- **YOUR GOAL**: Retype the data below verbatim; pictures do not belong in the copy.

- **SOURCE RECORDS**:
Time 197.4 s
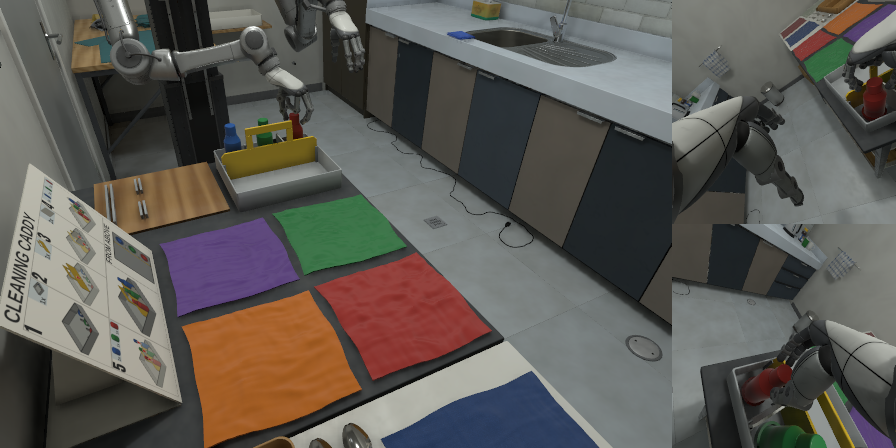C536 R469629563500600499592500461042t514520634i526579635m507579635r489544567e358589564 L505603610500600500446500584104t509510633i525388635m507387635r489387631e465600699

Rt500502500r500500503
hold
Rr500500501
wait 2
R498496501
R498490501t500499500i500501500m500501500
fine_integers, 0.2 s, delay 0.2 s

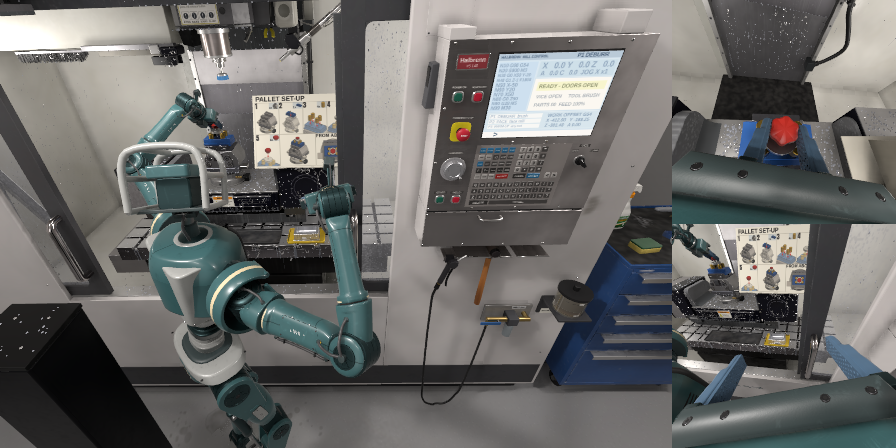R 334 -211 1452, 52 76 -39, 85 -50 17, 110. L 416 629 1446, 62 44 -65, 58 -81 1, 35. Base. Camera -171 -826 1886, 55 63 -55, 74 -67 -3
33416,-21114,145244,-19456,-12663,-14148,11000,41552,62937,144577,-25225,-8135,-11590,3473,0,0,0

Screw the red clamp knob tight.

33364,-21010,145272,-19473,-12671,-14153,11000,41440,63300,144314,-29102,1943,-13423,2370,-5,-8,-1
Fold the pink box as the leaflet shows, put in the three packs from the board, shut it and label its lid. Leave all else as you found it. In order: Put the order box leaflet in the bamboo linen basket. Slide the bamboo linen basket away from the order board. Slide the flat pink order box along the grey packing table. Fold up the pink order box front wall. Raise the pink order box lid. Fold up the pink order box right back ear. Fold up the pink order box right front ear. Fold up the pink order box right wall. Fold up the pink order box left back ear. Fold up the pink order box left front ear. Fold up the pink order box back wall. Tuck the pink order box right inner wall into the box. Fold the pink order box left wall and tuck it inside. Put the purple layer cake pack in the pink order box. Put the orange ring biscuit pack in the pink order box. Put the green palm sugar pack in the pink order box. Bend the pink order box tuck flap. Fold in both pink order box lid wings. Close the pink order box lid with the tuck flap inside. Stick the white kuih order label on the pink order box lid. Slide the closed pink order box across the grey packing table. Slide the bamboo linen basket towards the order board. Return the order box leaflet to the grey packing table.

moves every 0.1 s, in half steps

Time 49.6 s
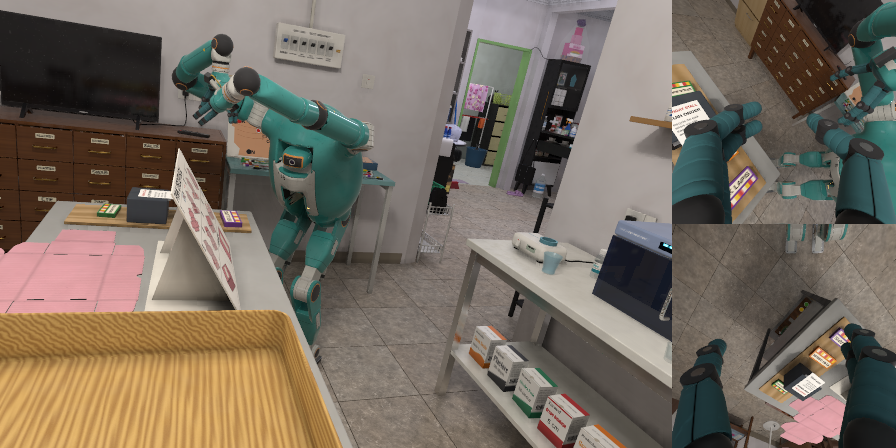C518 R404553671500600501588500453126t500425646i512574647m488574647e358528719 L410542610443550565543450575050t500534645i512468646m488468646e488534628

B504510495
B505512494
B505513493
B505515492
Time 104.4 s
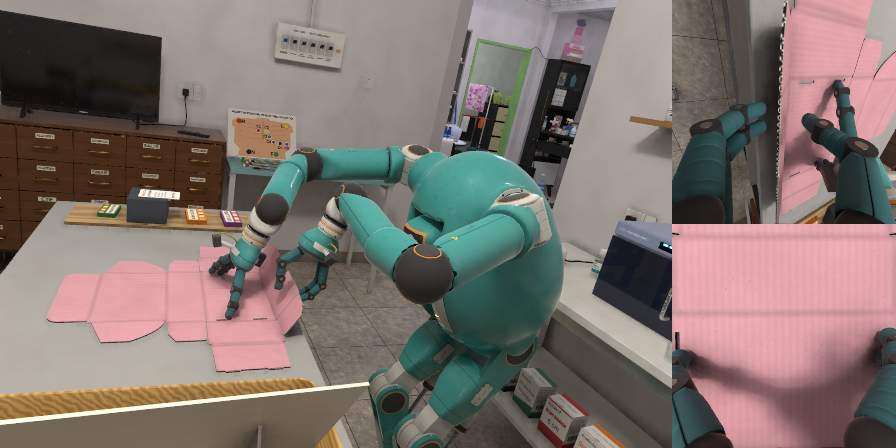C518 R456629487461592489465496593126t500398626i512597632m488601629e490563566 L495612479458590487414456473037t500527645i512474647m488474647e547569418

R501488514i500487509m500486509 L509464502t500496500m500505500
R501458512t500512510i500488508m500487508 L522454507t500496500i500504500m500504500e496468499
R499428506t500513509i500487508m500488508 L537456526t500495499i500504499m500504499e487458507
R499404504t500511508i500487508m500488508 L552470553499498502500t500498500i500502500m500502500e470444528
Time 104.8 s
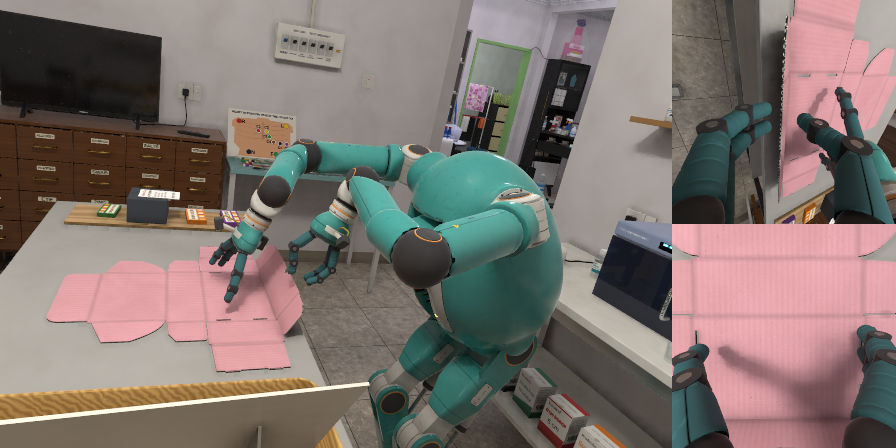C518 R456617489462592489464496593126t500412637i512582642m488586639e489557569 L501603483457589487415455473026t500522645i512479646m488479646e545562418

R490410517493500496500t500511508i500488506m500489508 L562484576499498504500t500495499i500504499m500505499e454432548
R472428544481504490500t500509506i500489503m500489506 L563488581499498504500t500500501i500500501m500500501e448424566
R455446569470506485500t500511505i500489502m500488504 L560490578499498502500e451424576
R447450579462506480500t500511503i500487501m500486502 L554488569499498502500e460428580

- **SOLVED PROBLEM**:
Time 197.4 s
C536 R469629563500600499592500461042t514520634i526579635m507579635r489544567e358589564 L505603610500600500446500584104t509510633i525388635m507387635r489387631e465600699

Rt500502500r500500503
hold
Rr500500501
wait 2
R498496501
R498490501t500499500i500501500m500501500
fine_integers, 0.2 s, delay 0.2 s

R 334 -211 1452, 52 76 -39, 85 -50 17, 110. L 416 629 1446, 62 44 -65, 58 -81 1, 35. Base. Camera -171 -826 1886, 55 63 -55, 74 -67 -3
33416,-21114,145244,-19456,-12663,-14148,11000,41552,62937,144577,-25225,-8135,-11590,3473,0,0,0

Screw the red clamp knob tight.

33364,-21010,145272,-19473,-12671,-14153,11000,41440,63300,144314,-29102,1943,-13423,2370,-5,-8,-1
Fold the pink box as the leaflet shows, put in the three packs from the board, shut it and label its lid. Leave all else as you found it. In order: Put the order box leaflet in the bamboo linen basket. Slide the bamboo linen basket away from the order board. Slide the flat pink order box along the grey packing table. Fold up the pink order box front wall. Raise the pink order box lid. Fold up the pink order box right back ear. Fold up the pink order box right front ear. Fold up the pink order box right wall. Fold up the pink order box left back ear. Fold up the pink order box left front ear. Fold up the pink order box back wall. Tuck the pink order box right inner wall into the box. Fold the pink order box left wall and tuck it inside. Put the purple layer cake pack in the pink order box. Put the orange ring biscuit pack in the pink order box. Put the green palm sugar pack in the pink order box. Bend the pink order box tuck flap. Fold in both pink order box lid wings. Close the pink order box lid with the tuck flap inside. Stick the white kuih order label on the pink order box lid. Slide the closed pink order box across the grey packing table. Slide the bamboo linen basket towards the order board. Return the order box leaflet to the grey packing table.

moves every 0.1 s, in half steps

Time 49.6 s
C518 R404553671500600501588500453126t500425646i512574647m488574647e358528719 L410542610443550565543450575050t500534645i512468646m488468646e488534628

B504510495
B505512494
B505513493
B505515492
Time 104.4 s
C518 R456629487461592489465496593126t500398626i512597632m488601629e490563566 L495612479458590487414456473037t500527645i512474647m488474647e547569418

R501488514i500487509m500486509 L509464502t500496500m500505500
R501458512t500512510i500488508m500487508 L522454507t500496500i500504500m500504500e496468499
R499428506t500513509i500487508m500488508 L537456526t500495499i500504499m500504499e487458507
R499404504t500511508i500487508m500488508 L552470553499498502500t500498500i500502500m500502500e470444528
Time 104.8 s
C518 R456617489462592489464496593126t500412637i512582642m488586639e489557569 L501603483457589487415455473026t500522645i512479646m488479646e545562418

R490410517493500496500t500511508i500488506m500489508 L562484576499498504500t500495499i500504499m500505499e454432548
R472428544481504490500t500509506i500489503m500489506 L563488581499498504500t500500501i500500501m500500501e448424566
R455446569470506485500t500511505i500489502m500488504 L560490578499498502500e451424576
R447450579462506480500t500511503i500487501m500486502 L554488569499498502500e460428580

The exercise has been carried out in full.